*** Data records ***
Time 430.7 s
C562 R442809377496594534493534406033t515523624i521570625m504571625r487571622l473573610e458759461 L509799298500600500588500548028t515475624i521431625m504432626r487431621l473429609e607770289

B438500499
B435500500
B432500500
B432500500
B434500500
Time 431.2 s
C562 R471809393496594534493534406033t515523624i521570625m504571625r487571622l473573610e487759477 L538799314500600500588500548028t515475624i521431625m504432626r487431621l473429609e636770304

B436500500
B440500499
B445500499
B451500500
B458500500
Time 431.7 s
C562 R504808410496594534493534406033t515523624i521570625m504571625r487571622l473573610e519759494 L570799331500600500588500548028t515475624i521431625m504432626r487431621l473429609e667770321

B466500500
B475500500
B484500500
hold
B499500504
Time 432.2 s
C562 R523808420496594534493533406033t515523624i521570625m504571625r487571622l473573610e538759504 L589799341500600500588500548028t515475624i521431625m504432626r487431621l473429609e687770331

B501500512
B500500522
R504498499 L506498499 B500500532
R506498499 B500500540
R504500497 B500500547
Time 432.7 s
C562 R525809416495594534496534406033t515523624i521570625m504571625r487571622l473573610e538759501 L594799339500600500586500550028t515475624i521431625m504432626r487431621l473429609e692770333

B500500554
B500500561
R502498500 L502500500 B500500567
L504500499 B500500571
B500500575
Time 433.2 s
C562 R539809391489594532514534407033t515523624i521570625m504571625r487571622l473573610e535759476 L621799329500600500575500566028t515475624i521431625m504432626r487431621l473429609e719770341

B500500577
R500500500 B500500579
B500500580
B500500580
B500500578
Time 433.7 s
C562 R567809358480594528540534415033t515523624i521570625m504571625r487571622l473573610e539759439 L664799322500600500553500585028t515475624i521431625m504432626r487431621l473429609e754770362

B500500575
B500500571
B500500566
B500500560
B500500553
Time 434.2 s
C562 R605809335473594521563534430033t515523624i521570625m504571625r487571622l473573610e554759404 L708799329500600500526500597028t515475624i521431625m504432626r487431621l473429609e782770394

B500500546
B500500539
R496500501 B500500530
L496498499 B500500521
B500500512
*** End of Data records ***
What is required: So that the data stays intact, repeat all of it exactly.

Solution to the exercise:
Time 430.7 s
C562 R442809377496594534493534406033t515523624i521570625m504571625r487571622l473573610e458759461 L509799298500600500588500548028t515475624i521431625m504432626r487431621l473429609e607770289

B438500499
B435500500
B432500500
B432500500
B434500500
Time 431.2 s
C562 R471809393496594534493534406033t515523624i521570625m504571625r487571622l473573610e487759477 L538799314500600500588500548028t515475624i521431625m504432626r487431621l473429609e636770304

B436500500
B440500499
B445500499
B451500500
B458500500
Time 431.7 s
C562 R504808410496594534493534406033t515523624i521570625m504571625r487571622l473573610e519759494 L570799331500600500588500548028t515475624i521431625m504432626r487431621l473429609e667770321

B466500500
B475500500
B484500500
hold
B499500504
Time 432.2 s
C562 R523808420496594534493533406033t515523624i521570625m504571625r487571622l473573610e538759504 L589799341500600500588500548028t515475624i521431625m504432626r487431621l473429609e687770331

B501500512
B500500522
R504498499 L506498499 B500500532
R506498499 B500500540
R504500497 B500500547
Time 432.7 s
C562 R525809416495594534496534406033t515523624i521570625m504571625r487571622l473573610e538759501 L594799339500600500586500550028t515475624i521431625m504432626r487431621l473429609e692770333

B500500554
B500500561
R502498500 L502500500 B500500567
L504500499 B500500571
B500500575
Time 433.2 s
C562 R539809391489594532514534407033t515523624i521570625m504571625r487571622l473573610e535759476 L621799329500600500575500566028t515475624i521431625m504432626r487431621l473429609e719770341

B500500577
R500500500 B500500579
B500500580
B500500580
B500500578
Time 433.7 s
C562 R567809358480594528540534415033t515523624i521570625m504571625r487571622l473573610e539759439 L664799322500600500553500585028t515475624i521431625m504432626r487431621l473429609e754770362

B500500575
B500500571
B500500566
B500500560
B500500553
Time 434.2 s
C562 R605809335473594521563534430033t515523624i521570625m504571625r487571622l473573610e554759404 L708799329500600500526500597028t515475624i521431625m504432626r487431621l473429609e782770394

B500500546
B500500539
R496500501 B500500530
L496498499 B500500521
B500500512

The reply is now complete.